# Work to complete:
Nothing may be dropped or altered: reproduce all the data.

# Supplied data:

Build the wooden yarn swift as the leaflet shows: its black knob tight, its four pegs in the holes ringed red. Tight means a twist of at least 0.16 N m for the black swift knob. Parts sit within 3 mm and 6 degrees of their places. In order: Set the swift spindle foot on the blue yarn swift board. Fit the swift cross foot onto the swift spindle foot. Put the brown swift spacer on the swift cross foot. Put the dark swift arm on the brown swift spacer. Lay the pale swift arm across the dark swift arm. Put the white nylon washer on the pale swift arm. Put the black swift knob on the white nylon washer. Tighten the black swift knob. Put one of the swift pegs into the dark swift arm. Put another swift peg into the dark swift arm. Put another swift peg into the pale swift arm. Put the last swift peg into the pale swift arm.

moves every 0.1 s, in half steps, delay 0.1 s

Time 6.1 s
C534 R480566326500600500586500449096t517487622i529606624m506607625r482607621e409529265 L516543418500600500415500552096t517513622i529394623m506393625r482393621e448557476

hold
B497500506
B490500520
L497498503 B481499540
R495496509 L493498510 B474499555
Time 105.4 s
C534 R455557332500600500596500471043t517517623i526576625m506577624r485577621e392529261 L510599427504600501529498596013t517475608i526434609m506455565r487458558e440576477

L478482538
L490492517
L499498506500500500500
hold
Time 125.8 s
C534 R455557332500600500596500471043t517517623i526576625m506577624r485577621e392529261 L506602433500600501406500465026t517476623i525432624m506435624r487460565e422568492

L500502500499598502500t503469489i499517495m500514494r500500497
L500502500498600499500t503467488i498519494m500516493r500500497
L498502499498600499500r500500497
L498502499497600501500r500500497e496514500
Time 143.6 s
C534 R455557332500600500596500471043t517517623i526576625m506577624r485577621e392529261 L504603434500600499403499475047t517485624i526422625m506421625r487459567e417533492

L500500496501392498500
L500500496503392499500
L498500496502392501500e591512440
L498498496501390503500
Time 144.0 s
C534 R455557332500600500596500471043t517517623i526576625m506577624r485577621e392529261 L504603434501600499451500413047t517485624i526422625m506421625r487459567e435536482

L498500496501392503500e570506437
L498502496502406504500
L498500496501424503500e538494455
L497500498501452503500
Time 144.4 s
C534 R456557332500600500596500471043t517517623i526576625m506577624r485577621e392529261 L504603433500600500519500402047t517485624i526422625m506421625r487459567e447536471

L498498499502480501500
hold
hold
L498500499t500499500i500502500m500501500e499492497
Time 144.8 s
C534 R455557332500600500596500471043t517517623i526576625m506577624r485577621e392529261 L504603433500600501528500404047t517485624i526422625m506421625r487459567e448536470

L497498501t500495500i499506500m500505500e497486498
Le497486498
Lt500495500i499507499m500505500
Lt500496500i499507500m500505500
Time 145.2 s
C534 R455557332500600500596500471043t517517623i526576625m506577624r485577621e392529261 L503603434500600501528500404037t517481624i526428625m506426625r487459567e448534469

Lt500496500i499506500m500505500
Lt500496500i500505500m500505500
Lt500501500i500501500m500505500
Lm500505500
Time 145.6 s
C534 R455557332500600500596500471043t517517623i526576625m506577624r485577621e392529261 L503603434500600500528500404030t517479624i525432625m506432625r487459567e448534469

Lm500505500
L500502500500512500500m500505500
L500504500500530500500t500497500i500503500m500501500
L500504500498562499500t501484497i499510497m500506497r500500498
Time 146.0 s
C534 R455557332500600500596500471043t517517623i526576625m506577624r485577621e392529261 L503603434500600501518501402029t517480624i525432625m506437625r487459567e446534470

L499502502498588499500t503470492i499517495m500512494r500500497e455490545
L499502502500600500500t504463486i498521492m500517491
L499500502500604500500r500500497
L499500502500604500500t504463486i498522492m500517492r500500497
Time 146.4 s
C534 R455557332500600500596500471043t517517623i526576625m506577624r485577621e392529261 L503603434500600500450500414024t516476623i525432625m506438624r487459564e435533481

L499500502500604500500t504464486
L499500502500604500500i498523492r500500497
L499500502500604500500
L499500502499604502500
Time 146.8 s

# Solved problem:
Build the wooden yarn swift as the leaflet shows: its black knob tight, its four pegs in the holes ringed red. Tight means a twist of at least 0.16 N m for the black swift knob. Parts sit within 3 mm and 6 degrees of their places. In order: Set the swift spindle foot on the blue yarn swift board. Fit the swift cross foot onto the swift spindle foot. Put the brown swift spacer on the swift cross foot. Put the dark swift arm on the brown swift spacer. Lay the pale swift arm across the dark swift arm. Put the white nylon washer on the pale swift arm. Put the black swift knob on the white nylon washer. Tighten the black swift knob. Put one of the swift pegs into the dark swift arm. Put another swift peg into the dark swift arm. Put another swift peg into the pale swift arm. Put the last swift peg into the pale swift arm.

moves every 0.1 s, in half steps, delay 0.1 s

Time 6.1 s
C534 R480566326500600500586500449096t517487622i529606624m506607625r482607621e409529265 L516543418500600500415500552096t517513622i529394623m506393625r482393621e448557476

hold
B497500506
B490500520
L497498503 B481499540
R495496509 L493498510 B474499555
Time 105.4 s
C534 R455557332500600500596500471043t517517623i526576625m506577624r485577621e392529261 L510599427504600501529498596013t517475608i526434609m506455565r487458558e440576477

L478482538
L490492517
L499498506500500500500
hold
Time 125.8 s
C534 R455557332500600500596500471043t517517623i526576625m506577624r485577621e392529261 L506602433500600501406500465026t517476623i525432624m506435624r487460565e422568492

L500502500499598502500t503469489i499517495m500514494r500500497
L500502500498600499500t503467488i498519494m500516493r500500497
L498502499498600499500r500500497
L498502499497600501500r500500497e496514500
Time 143.6 s
C534 R455557332500600500596500471043t517517623i526576625m506577624r485577621e392529261 L504603434500600499403499475047t517485624i526422625m506421625r487459567e417533492

L500500496501392498500
L500500496503392499500
L498500496502392501500e591512440
L498498496501390503500
Time 144.0 s
C534 R455557332500600500596500471043t517517623i526576625m506577624r485577621e392529261 L504603434501600499451500413047t517485624i526422625m506421625r487459567e435536482

L498500496501392503500e570506437
L498502496502406504500
L498500496501424503500e538494455
L497500498501452503500
Time 144.4 s
C534 R456557332500600500596500471043t517517623i526576625m506577624r485577621e392529261 L504603433500600500519500402047t517485624i526422625m506421625r487459567e447536471

L498498499502480501500
hold
hold
L498500499t500499500i500502500m500501500e499492497
Time 144.8 s
C534 R455557332500600500596500471043t517517623i526576625m506577624r485577621e392529261 L504603433500600501528500404047t517485624i526422625m506421625r487459567e448536470

L497498501t500495500i499506500m500505500e497486498
Le497486498
Lt500495500i499507499m500505500
Lt500496500i499507500m500505500
Time 145.2 s
C534 R455557332500600500596500471043t517517623i526576625m506577624r485577621e392529261 L503603434500600501528500404037t517481624i526428625m506426625r487459567e448534469

Lt500496500i499506500m500505500
Lt500496500i500505500m500505500
Lt500501500i500501500m500505500
Lm500505500
Time 145.6 s
C534 R455557332500600500596500471043t517517623i526576625m506577624r485577621e392529261 L503603434500600500528500404030t517479624i525432625m506432625r487459567e448534469

Lm500505500
L500502500500512500500m500505500
L500504500500530500500t500497500i500503500m500501500
L500504500498562499500t501484497i499510497m500506497r500500498
Time 146.0 s
C534 R455557332500600500596500471043t517517623i526576625m506577624r485577621e392529261 L503603434500600501518501402029t517480624i525432625m506437625r487459567e446534470

L499502502498588499500t503470492i499517495m500512494r500500497e455490545
L499502502500600500500t504463486i498521492m500517491
L499500502500604500500r500500497
L499500502500604500500t504463486i498522492m500517492r500500497
Time 146.4 s
C534 R455557332500600500596500471043t517517623i526576625m506577624r485577621e392529261 L503603434500600500450500414024t516476623i525432625m506438624r487459564e435533481

L499500502500604500500t504464486
L499500502500604500500i498523492r500500497
L499500502500604500500
L499500502499604502500
Time 146.8 s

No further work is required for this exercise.